If you want to make sure that people understand the syntax of the
incoming data, including a link to the API reference is far more
suitable than including a full example-response.

It is not the responsibility of code within VLC to document an
external API, especially when the documentation associated with the
Jamendo API is good enough to answer any questions regarding it.
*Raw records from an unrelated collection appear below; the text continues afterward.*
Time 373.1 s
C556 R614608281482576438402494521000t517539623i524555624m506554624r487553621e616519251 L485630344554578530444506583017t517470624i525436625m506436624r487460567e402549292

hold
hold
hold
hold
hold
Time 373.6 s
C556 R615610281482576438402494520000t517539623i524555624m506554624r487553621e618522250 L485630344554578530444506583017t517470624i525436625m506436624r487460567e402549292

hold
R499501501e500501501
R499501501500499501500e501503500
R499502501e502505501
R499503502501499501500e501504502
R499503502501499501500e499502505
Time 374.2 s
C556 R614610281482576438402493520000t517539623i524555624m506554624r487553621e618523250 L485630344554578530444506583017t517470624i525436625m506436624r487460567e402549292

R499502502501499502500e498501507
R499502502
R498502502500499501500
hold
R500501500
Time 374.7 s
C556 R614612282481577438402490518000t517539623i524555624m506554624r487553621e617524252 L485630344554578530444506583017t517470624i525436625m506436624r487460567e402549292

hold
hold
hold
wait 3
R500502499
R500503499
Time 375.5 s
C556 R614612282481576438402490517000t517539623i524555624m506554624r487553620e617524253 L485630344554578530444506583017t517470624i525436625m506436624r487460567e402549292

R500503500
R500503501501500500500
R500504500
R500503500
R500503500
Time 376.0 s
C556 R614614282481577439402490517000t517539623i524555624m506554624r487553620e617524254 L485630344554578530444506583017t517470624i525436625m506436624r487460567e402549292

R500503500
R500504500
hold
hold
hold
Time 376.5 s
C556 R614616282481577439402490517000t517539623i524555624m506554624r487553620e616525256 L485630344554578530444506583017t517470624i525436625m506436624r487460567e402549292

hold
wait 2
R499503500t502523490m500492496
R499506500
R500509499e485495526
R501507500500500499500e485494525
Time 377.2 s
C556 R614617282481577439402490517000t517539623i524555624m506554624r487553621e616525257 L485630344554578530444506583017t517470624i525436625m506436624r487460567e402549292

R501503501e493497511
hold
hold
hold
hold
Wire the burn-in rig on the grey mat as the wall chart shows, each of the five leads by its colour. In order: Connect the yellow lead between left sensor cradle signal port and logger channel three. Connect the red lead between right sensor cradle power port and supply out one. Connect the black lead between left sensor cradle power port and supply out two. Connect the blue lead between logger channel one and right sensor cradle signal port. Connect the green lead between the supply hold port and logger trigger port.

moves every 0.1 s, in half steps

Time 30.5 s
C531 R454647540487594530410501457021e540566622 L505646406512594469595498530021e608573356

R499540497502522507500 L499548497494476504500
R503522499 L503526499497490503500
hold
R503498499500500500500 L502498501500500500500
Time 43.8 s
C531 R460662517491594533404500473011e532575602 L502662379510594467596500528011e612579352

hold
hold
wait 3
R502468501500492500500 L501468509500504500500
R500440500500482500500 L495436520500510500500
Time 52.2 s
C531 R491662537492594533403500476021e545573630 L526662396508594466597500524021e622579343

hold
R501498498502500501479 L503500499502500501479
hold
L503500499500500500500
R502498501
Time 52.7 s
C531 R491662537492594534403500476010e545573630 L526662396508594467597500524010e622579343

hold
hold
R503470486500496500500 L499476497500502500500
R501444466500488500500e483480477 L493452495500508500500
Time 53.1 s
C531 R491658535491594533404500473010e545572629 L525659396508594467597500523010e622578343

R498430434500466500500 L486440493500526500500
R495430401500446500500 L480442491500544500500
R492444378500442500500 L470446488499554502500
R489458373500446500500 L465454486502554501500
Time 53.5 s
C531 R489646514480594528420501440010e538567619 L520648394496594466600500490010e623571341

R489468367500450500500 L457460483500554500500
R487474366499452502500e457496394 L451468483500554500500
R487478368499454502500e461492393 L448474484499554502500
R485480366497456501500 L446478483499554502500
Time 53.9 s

---------------------------------------------------------------------

Auto-generated implementations are not too friendly
---------------------------------------------------------------------

> +-- The following line of code has been auto-generated
> +    local StatusString,StatusCode,ErrorMsg,Warnings,ResCnt;local J=0;local TrackIds,TrackNames,Durations,ArtistIds,ArtistNames,ArtistIdstrs,AlbumNames,AlbumIds,LicenseCcUrls,NrsOnAlbums,Releasedates_IsoStr,AlbumImageUrls,StreamingUrls,DownloadUrls,ProUrls,ShortUrls,ShareUrls,ImageUrls={},{},{},{},{},{},{},{},{},{},{},{},{},{},{},{},{},{};do local P=1;local A;local B=string.byte;local F=string.sub;P=22+P;A=P;while B(S,P)~=34 do P=1+P end;StatusString=F(S,A,P-1);P=9+P;A=P;while B(S,P)~=44 do P=1+P end;StatusCode=0;for C=A,P-1 do StatusCode=StatusCode*10+B(S,C)-48;end;P=18+P;A=P;while B(S,P)~=34 do P=1+P end;ErrorMsg=F(S,A,P-1);P=14+P;A=P;while B(S,P)~=34 do P=1+P end;Warnings=F(S,A,P-1);P=18+P;A=P;while B(S,P)~=125 do P=1+P end;ResCnt=0;for C=A,P-1 do ResCnt=ResCnt*10+B(S,C)-48;end;P=13+P;if B(S,P)==123 then P=1+P;repeat J=1+J;P=6+P;A=P;while B(S,P)~=34 do P=1+P end;TrackIds[J]=0;for C=A,P-1 do TrackIds[J]=TrackIds[J]*10+B(S,C)-48;end;P=10+P;A=P;while B(S,P)~=34 do P=1+P end;TrackNa
 mes[J]=F(S,A,P-1);P=13+P;A=P;while B(S,P)~=44 do P=1+P end;Durations[J]=0;for C=A,P-1 do Durations[J]=Durations[J]*10+B(S,C)-48;end;P=14+P;A=P;while B(S,P)~=34 do P=1+P end;ArtistIds[J]=0;for C=A,P-1 do ArtistIds[J]=ArtistIds[J]*10+B(S,C)-48;end;P=17+P;A=P;while B(S,P)~=34 do P=1+P end;ArtistNames[J]=F(S,A,P-1);P=18+P;A=P;while B(S,P)~=34 do P=1+P end;ArtistIdstrs[J]=F(S,A,P-1);P=16+P;A=P;while B(S,P)~=34 do P=1+P end;AlbumNames[J]=F(S,A,P-1);P=14+P;A=P;while B(S,P)~=34 do P=1+P end;AlbumIds[J]=0;for C=A,P-1 do AlbumIds[J]=AlbumIds[J]*10+B(S,C)-48;end;P=19+P;A=P;while B(S,P)~=34 do P=1+P end;LicenseCcUrls[J]=F(S,A,P-1);P=13+P;A=P;while B(S,P)~=44 do P=1+P end;NrsOnAlbums[J]=0;for C=A,P-1 do NrsOnAlbums[J]=NrsOnAlbums[J]*10+B(S,C)-48;end;P=16+P;A=P;while B(S,P)~=34 do P=1+P end;Releasedates_IsoStr[J]=F(S,A,P-1);P=17+P;A=P;while B(S,P)~=34 do P=1+P end;AlbumImageUrls[J]=F(S,A,P-1);P=11+P;A=P;while B(S,P)~=34 do P=1+P end;StreamingUrls[J]=F(S,A,P-1);P=19+P;A=P;while B(S,P)~=34 do P=1+P
  end;DownloadUrls[J]=F(S,A,P-1);P=12+P;A=P;while B(S,P)~=34 do P=1+P end;ProUrls[J]=F(S,A,P-1);P=14+P;A=P;while B(S,P)~=34 do P=1+P end;ShortUrls[J]=F(S,A,P-1);P=14+P;A=P;while B(S,P)~=34 do P=1+P end;ShareUrls[J]=F(S,A,P-1);P=11+P;A=P;while B(S,P)~=34 do P=1+P end;ImageUrls[J]=F(S,A,P-1);P=2+P;if B(S,P)==44 and B(S,P+1)==123 then P=2+P;else break;end;until false;end;P=1+P;end;

The above line is **2373** characters long, even for auto-generated
content it is not too pleasant to look at, nor interact with.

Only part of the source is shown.